Defesa de dissertação (13/09/2023): Jéssica da Silva Costa 

Discente: Jéssica da Silva Costa

Título: Métodos Baseados em Homologia e Aprendizado de Máquina para Identificação de Proteínas Essenciais

Orientadora: Kele Teixeira Belloze

Banca: Kele Teixeira Belloze (CEFET/RJ), Eduardo Bezerra (CEFET/RJ), Diogo Antonio Tschoeke (Coppe/UFRJ), Victor Ströele de Andrade Menezes (UFJF)

Dia/hora: 13 de setembro de 2023, às 8:00.

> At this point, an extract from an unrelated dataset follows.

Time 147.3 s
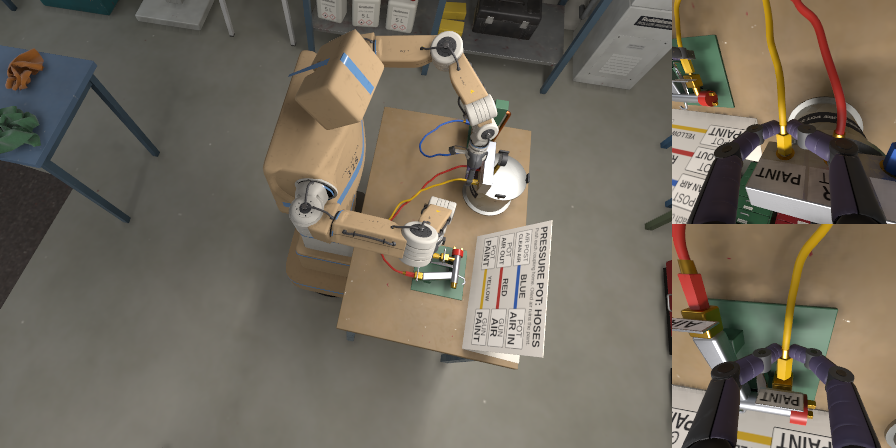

Link da sala: https://teams.microsoft.com/l/meetup-join/19%3a8bd040fc5e004447b6a1fa09484d81d0%40thread.tacv2/1694208843103?context=%7b%22Tid%22%3a%228eeca404-a47d-4555-a2d4-0f3619041c9c%22%2c%22Oid%22%3a%22d0ca0ae9-1955-4759-a7ad-0b2fa49dbe55%22%7d

Resumo: 

O desenvolvimento de um fármaco costuma ser um processo complexo e demorado. Principalmente na fase inicial, a seleção de um alvo para desenvolvimento de fármacos pode demorar muitos anos. Genes e proteínas essenciais são entidades biológicas responsáveis por processos biológicos de sobrevivência e reprodução dos organismos. Genes e proteínas com relação de ancestralidade, em organismos de espécies diferentes, costumam conservar a função. Além disso, estudos indicam que genes essenciais tendem a ter maior expresão e codificam proteínas  que se envolvem em mais interações proteína-proteína. Todas essas características tornam proteínas  essenciais potenciais alvos de fármacos. Muitos trabalhos na literatura propõem abordagens biológicas e computacionais para identificação de essencialidade. Diante disso, este trabalho apresenta dois workflows para identificação de características de essencialidade em proteínas  para alvos de fármacos do organismo alvo S. mansoni. Para isso foram abordados um método baseado em homologia e outro método baseado em aprendizado
de máquina com os organismos modelos modelo S. cerevisiaeC. elegans e D. melanogaster. O método baseado em homologia identificou cerca de 11 proteínas  candidatas a essenciais com o grupo de organismos modelo e o organismo S. mansoni. Entre os pares, a maior quantidade de candidatas foi com S. cerevisiae onde foram identificadas 726 proteínas  candidatas a essenciais. Já o método baseado em aprendizado de máquina, experimentos realizados com três algoritmos baseados em árvore, com caracteríssticas baseadas em contexto (PPI) e baseadas em sequência, apontaram melhores valores de recall com o uso da técnica de Undersampling. Em termos quantitativos,cerca de 4000 proteínas foram preditas como essenciais nos algoritmos XGBoost e GradientBoosting e 3800 proteínas  para o algoritmo Random Forest. Cerca de 3300 proteínas  foram preditas como essenciais pelos três algoritmos trabalhados, o que demonstrou certa semelhança entre os resultados dos algoritmos.